Friday, May 28, 2010

The Art of Prioritizing the Court

It's crazy interesting how you can so easily forget the names of people that you've spent everyday of your life with for scores upon scores. Be it coworkers on a job, classmates in a classroom or a neighbor who lives just a plaster of wall away from you; but then there are the people who you haven't spent a day with, not a second, minute or even half of a millisecond, but yet you feel as though you've spent your entire life with them. Their faces are permanent murals forever painted on the temple of your brain, never needing any sort of restoration. 
You know their strengths, their fears, their truths, their lies and even the lies they tell themselves, which gives you a special kind of insight when it comes to the sight they have trouble seeing, making you the only optometrist who sees their vision.
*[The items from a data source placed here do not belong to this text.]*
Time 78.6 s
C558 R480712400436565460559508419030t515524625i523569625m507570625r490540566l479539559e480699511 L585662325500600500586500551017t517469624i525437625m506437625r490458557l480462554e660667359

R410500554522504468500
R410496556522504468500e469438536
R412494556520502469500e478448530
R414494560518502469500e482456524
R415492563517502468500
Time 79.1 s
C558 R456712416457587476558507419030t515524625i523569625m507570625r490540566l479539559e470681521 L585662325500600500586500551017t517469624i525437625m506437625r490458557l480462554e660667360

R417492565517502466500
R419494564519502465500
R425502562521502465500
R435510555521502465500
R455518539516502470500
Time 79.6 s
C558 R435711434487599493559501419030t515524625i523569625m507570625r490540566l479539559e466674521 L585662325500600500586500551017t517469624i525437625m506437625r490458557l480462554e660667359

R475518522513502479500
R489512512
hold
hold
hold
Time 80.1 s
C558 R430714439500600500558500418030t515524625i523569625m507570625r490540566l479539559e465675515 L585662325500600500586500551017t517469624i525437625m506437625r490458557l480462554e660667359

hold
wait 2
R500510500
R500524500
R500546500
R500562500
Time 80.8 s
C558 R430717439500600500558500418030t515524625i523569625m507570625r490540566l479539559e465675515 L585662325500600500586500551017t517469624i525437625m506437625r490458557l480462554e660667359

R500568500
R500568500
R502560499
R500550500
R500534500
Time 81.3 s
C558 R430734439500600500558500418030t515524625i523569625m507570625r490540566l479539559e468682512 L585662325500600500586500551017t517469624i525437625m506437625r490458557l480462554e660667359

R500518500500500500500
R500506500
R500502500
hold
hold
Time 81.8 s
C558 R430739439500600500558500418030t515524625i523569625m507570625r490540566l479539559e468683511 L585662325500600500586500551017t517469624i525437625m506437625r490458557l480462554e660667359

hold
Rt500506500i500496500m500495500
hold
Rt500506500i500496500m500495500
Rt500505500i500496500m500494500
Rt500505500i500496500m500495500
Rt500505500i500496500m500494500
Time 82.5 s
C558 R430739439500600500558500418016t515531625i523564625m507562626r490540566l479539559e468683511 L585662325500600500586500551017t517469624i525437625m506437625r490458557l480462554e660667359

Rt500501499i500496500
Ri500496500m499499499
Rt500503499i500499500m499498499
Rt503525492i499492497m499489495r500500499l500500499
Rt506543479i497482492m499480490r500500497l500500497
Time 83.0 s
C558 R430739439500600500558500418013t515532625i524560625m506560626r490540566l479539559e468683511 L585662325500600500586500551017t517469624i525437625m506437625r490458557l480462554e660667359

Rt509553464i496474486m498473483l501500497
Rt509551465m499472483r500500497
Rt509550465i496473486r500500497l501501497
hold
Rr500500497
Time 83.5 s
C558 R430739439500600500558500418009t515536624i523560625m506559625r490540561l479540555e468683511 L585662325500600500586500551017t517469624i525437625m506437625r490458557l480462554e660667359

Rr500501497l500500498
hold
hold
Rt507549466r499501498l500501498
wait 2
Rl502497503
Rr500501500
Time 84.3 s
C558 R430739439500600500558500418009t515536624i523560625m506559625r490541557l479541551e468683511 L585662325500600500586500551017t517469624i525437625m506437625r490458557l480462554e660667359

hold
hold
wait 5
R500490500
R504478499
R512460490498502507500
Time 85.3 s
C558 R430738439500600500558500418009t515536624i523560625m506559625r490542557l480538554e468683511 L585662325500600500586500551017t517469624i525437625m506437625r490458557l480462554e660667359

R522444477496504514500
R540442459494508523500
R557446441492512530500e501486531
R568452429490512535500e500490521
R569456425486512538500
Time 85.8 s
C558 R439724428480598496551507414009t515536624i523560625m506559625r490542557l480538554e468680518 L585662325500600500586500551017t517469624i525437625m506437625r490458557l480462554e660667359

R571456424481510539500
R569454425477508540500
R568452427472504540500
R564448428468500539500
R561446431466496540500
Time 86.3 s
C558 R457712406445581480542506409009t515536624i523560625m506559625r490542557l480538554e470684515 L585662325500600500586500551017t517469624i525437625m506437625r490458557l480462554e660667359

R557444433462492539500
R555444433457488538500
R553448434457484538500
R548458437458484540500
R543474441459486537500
You know all their life's favorites and their life's dislikes. 
You know where to scratch when they don't have an itch. 
You make things matter that in any other situation wouldn't matter, like their dog's birthday, don't put lettuce in their burrito because they hate it soggy, how they like their towels folded, what side of the bed they prefer to sleep on or what streets they like to take even though you might know a better way. 
You keep a calendar of all dates and events even the ones that haven't been marked with an X yet. 
You remember their scent when your nose no longer remembers what it is to smell or their taste when you forget what flavor is. If they were the measurement for IQ then you'd legally be diagnosed genius. But the question is, how do you live in their memory and get them to not forget about you?